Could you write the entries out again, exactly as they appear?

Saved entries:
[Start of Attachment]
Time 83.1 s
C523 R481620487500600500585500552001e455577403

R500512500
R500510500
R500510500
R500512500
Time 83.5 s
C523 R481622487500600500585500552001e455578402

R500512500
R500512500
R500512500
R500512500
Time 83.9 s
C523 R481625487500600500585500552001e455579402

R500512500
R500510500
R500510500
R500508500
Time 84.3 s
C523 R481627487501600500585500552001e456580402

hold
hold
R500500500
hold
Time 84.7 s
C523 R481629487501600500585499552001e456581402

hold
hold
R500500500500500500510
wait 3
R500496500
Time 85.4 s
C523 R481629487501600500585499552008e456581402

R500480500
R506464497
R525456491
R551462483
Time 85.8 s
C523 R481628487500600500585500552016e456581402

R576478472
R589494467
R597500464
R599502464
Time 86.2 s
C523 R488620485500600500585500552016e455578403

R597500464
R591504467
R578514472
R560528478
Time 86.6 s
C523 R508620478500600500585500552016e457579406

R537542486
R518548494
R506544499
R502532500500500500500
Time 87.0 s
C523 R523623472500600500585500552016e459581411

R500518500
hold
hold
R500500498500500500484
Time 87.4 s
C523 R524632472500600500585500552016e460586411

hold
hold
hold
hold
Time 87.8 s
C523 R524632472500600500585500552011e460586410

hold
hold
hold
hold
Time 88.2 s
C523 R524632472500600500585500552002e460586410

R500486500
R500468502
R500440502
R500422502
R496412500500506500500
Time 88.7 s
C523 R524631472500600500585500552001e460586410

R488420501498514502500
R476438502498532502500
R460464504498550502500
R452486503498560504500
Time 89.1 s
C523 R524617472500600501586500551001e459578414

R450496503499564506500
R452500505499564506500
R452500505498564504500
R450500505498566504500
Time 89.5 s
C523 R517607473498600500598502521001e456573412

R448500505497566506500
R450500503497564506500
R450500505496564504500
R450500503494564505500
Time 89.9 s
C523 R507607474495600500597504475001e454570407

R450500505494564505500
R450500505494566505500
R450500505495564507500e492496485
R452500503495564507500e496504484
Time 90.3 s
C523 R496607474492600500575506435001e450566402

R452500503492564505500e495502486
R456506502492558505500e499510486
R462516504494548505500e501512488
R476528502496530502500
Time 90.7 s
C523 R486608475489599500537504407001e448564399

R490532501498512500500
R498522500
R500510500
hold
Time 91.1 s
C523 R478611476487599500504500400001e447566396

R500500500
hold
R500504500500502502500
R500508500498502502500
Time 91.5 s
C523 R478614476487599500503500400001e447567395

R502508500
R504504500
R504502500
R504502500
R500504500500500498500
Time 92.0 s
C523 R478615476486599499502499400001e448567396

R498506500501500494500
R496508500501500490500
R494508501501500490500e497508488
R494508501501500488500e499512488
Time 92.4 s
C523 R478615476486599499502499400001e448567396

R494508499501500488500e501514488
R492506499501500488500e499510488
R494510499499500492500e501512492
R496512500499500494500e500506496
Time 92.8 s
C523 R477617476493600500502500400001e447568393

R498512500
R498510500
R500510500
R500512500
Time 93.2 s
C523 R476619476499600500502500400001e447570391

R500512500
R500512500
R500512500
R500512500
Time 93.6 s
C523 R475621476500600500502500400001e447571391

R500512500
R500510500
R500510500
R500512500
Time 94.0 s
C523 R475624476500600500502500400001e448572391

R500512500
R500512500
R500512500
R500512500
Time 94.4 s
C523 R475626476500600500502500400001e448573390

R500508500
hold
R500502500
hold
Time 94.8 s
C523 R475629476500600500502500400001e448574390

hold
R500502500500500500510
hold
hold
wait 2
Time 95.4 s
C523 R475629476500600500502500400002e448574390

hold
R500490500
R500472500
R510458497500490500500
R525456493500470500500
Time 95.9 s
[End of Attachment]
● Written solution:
Time 83.1 s
C523 R481620487500600500585500552001e455577403

R500512500
R500510500
R500510500
R500512500
Time 83.5 s
C523 R481622487500600500585500552001e455578402

R500512500
R500512500
R500512500
R500512500
Time 83.9 s
C523 R481625487500600500585500552001e455579402

R500512500
R500510500
R500510500
R500508500
Time 84.3 s
C523 R481627487501600500585500552001e456580402

hold
hold
R500500500
hold
Time 84.7 s
C523 R481629487501600500585499552001e456581402

hold
hold
R500500500500500500510
wait 3
R500496500
Time 85.4 s
C523 R481629487501600500585499552008e456581402

R500480500
R506464497
R525456491
R551462483
Time 85.8 s
C523 R481628487500600500585500552016e456581402

R576478472
R589494467
R597500464
R599502464
Time 86.2 s
C523 R488620485500600500585500552016e455578403

R597500464
R591504467
R578514472
R560528478
Time 86.6 s
C523 R508620478500600500585500552016e457579406

R537542486
R518548494
R506544499
R502532500500500500500
Time 87.0 s
C523 R523623472500600500585500552016e459581411

R500518500
hold
hold
R500500498500500500484
Time 87.4 s
C523 R524632472500600500585500552016e460586411

hold
hold
hold
hold
Time 87.8 s
C523 R524632472500600500585500552011e460586410

hold
hold
hold
hold
Time 88.2 s
C523 R524632472500600500585500552002e460586410

R500486500
R500468502
R500440502
R500422502
R496412500500506500500
Time 88.7 s
C523 R524631472500600500585500552001e460586410

R488420501498514502500
R476438502498532502500
R460464504498550502500
R452486503498560504500
Time 89.1 s
C523 R524617472500600501586500551001e459578414

R450496503499564506500
R452500505499564506500
R452500505498564504500
R450500505498566504500
Time 89.5 s
C523 R517607473498600500598502521001e456573412

R448500505497566506500
R450500503497564506500
R450500505496564504500
R450500503494564505500
Time 89.9 s
C523 R507607474495600500597504475001e454570407

R450500505494564505500
R450500505494566505500
R450500505495564507500e492496485
R452500503495564507500e496504484
Time 90.3 s
C523 R496607474492600500575506435001e450566402

R452500503492564505500e495502486
R456506502492558505500e499510486
R462516504494548505500e501512488
R476528502496530502500
Time 90.7 s
C523 R486608475489599500537504407001e448564399

R490532501498512500500
R498522500
R500510500
hold
Time 91.1 s
C523 R478611476487599500504500400001e447566396

R500500500
hold
R500504500500502502500
R500508500498502502500
Time 91.5 s
C523 R478614476487599500503500400001e447567395

R502508500
R504504500
R504502500
R504502500
R500504500500500498500
Time 92.0 s
C523 R478615476486599499502499400001e448567396

R498506500501500494500
R496508500501500490500
R494508501501500490500e497508488
R494508501501500488500e499512488
Time 92.4 s
C523 R478615476486599499502499400001e448567396

R494508499501500488500e501514488
R492506499501500488500e499510488
R494510499499500492500e501512492
R496512500499500494500e500506496
Time 92.8 s
C523 R477617476493600500502500400001e447568393

R498512500
R498510500
R500510500
R500512500
Time 93.2 s
C523 R476619476499600500502500400001e447570391

R500512500
R500512500
R500512500
R500512500
Time 93.6 s
C523 R475621476500600500502500400001e447571391

R500512500
R500510500
R500510500
R500512500
Time 94.0 s
C523 R475624476500600500502500400001e448572391

R500512500
R500512500
R500512500
R500512500
Time 94.4 s
C523 R475626476500600500502500400001e448573390

R500508500
hold
R500502500
hold
Time 94.8 s
C523 R475629476500600500502500400001e448574390

hold
R500502500500500500510
hold
hold
wait 2
Time 95.4 s
C523 R475629476500600500502500400002e448574390

hold
R500490500
R500472500
R510458497500490500500
R525456493500470500500
Time 95.9 s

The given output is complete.